Хортогость ушел в землянку.
Путь лесных побратимов лежал к Перунову дубу, расположенному на пригорке над рекой неподалеку от Ратиславля.
– Ой, смотри, все собрались уже, быстрее! – Молинка, заметив у пригорка большую толпу, пестрящую белыми, розовыми, серо-голубыми, бледно-зелеными, желтыми пятнами нарядных крашеных рубашек, побежала вперед, потом обернулась, в нетерпении подпрыгивая и звеня подвесками в ожерелье: – Далянка! Из-за тебя не начинают. Давай бегом! Весну проспим, Ярилу упустим, ты понимаешь, что с нами за это сделают!
– Да не упустим, ладно тебе! – ответила Далянка, однако прибавила шагу. – Ярила-то сам с нами.
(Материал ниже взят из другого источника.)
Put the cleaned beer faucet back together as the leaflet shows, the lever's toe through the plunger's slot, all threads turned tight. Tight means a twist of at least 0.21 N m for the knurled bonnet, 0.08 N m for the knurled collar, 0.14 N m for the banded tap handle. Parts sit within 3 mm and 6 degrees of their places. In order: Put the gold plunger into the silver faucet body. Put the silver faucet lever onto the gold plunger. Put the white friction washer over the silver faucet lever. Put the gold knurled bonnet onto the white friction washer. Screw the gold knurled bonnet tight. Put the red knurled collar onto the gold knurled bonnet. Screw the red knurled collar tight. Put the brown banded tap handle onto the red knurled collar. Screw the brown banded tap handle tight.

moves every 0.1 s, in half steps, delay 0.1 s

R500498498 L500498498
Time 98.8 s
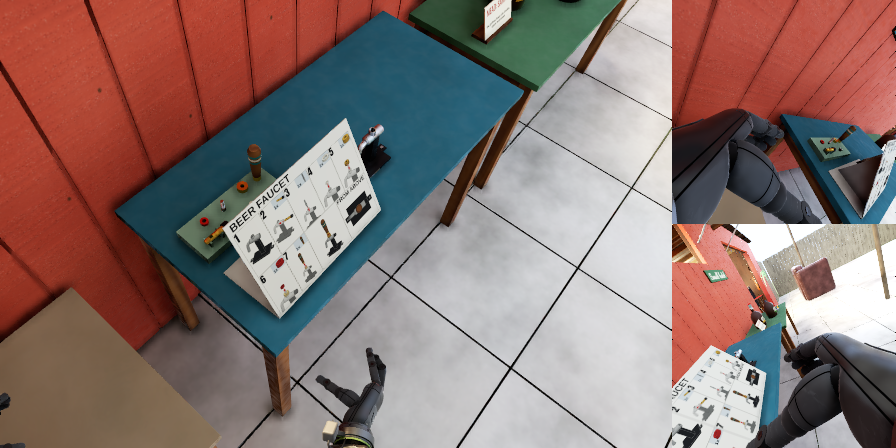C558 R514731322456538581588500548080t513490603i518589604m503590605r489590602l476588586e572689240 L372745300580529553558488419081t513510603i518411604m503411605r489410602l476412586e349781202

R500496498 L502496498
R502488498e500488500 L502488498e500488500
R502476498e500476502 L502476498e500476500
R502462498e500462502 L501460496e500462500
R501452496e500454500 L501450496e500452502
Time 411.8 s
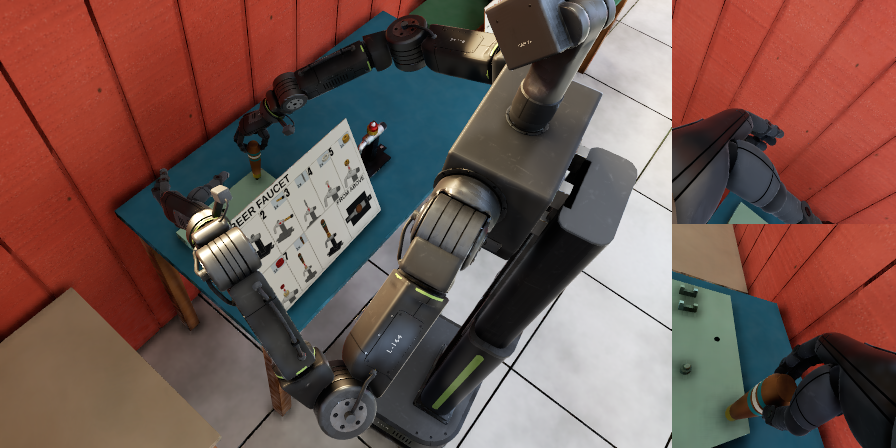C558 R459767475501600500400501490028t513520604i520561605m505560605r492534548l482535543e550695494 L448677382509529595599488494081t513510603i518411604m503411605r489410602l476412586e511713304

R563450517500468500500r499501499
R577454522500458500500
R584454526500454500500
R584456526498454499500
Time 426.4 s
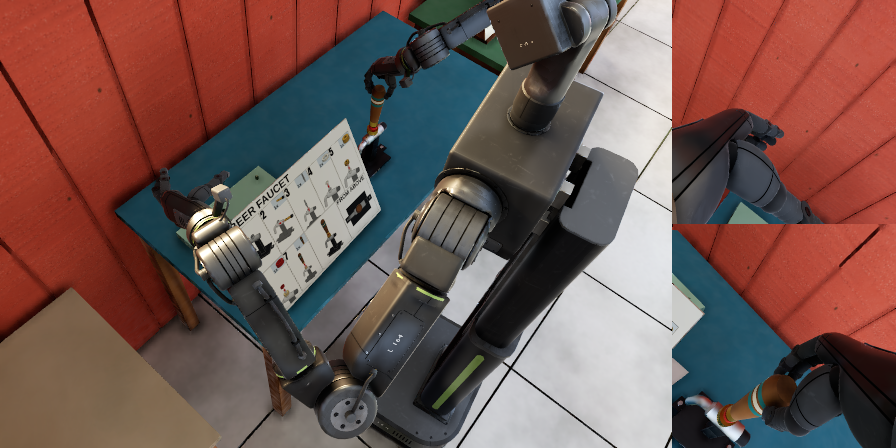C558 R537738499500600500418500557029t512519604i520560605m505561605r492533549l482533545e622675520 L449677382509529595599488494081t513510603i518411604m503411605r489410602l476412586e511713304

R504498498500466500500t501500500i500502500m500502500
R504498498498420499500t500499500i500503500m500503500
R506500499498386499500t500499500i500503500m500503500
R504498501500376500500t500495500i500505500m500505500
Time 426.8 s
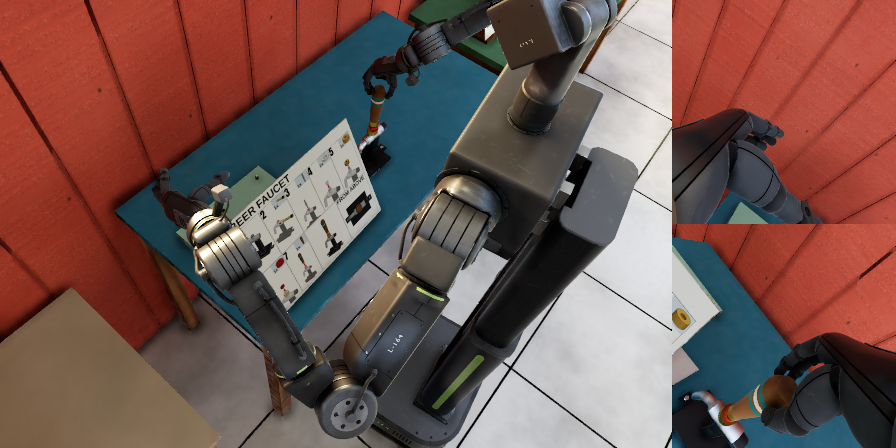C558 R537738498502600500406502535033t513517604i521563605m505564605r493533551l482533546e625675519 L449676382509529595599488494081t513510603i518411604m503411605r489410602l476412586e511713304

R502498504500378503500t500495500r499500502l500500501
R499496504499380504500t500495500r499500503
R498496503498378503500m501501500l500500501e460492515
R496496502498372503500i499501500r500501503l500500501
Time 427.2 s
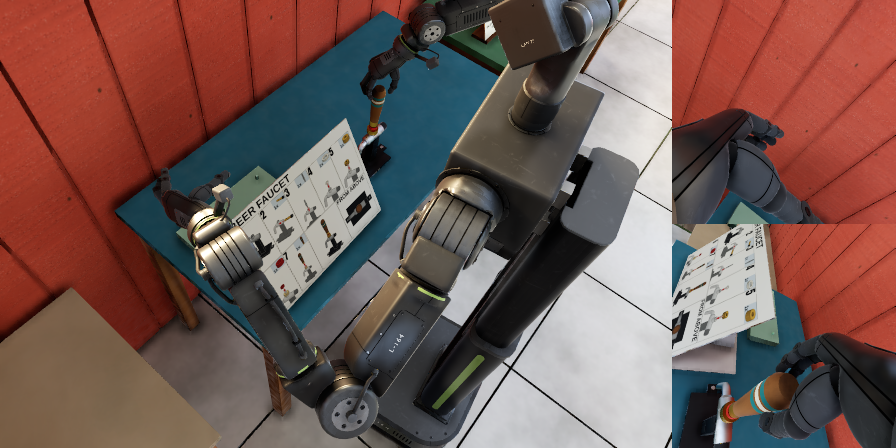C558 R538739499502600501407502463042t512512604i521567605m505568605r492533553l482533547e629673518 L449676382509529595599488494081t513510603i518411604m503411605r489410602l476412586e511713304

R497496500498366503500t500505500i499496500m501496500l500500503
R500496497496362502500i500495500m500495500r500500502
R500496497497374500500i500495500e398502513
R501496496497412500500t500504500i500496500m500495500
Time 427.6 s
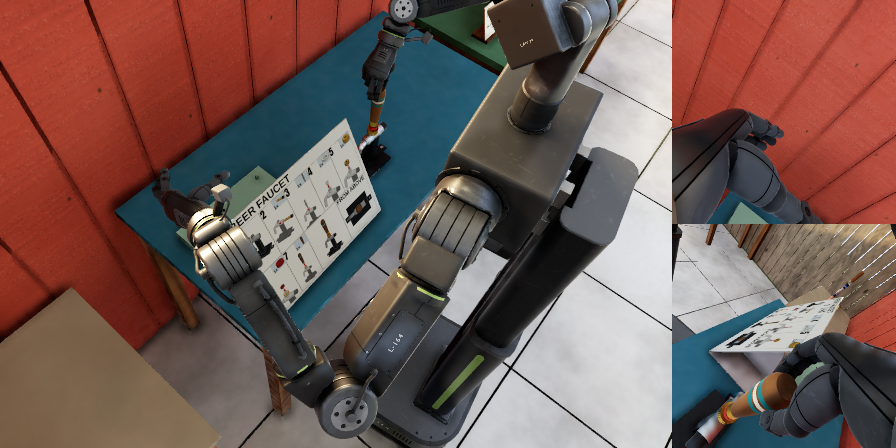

Молинка оказалась права: их ждали с нетерпением, и, когда ватага бойников с конем и тремя девушками показалась из леса, толпа забурлила, раздались приветственные крики, угряне замахали руками, закричали, призывая их поторопиться. Старшая жрица Молигнева держала на вышитом полотенце свежий каравай и пучок сухих ячменных колосьев, сберегаемых с прошлого года. В честь праздника она нарядилась в самые лучшие красные рубахи с вышивкой, в праздничную поневу, затканную знаками земли и засеянного поля, а на голове ее красовался старинный головной убор с рогами вроде коровьих, на которых висели кисточки из красных нитей и серебряные бубенчики. Имеющая шестеро здоровых детей и четверых внуков, полная, пыщущая здоровьем и жизненной силой, старшая жрица воплощала саму Макошь угрянской земли. Причем ее младшие дочери еще не вышли замуж, а стало быть, и саму Молигневу в старухи было зачислять рановато – многие мужики с удовольствием поглядывали на ее мощную грудь и широкие бедра.
– Далянка! Где ходишь! – закричал ее старший сын, Солога, призывно размахивая руками. – Мы уж думали, тебя волки съели! Хотели уже Русавку вести!
– Иду я, иду! – Далянка подбежала к Молигневе.
Бойники тем временем смешались с толпой, каждый из подростков кинулся к своим родичам. Теперь, когда желание повидаться с матерью уже не расценивалось как измена братству и не каралось смертью, «волки» довольно часто виделись со своей родней, но все же женщины охали, обнимали сыновей, расспрашивали, как жизнь в Варге. Отцы радовались, как хорошо растут и крепнут их отпрыски, допытывались об успехах, вспоминали время своего бойничества. Там и здесь раздавалось: «Ну, совсем здоровый парень вырос, скоро женить пора! Когда домой-то вернешься, а, Соколик?» В старинных песнях, которых Лютава знала множество и пела побратимам зимними вечерами, часто говорилось об этом – как мать и отец уговаривают бойника не возвращаться к братьям, остаться с ними, даже опаивают его сонным зельем, чтобы забыл братство… И все это очень печально кончается!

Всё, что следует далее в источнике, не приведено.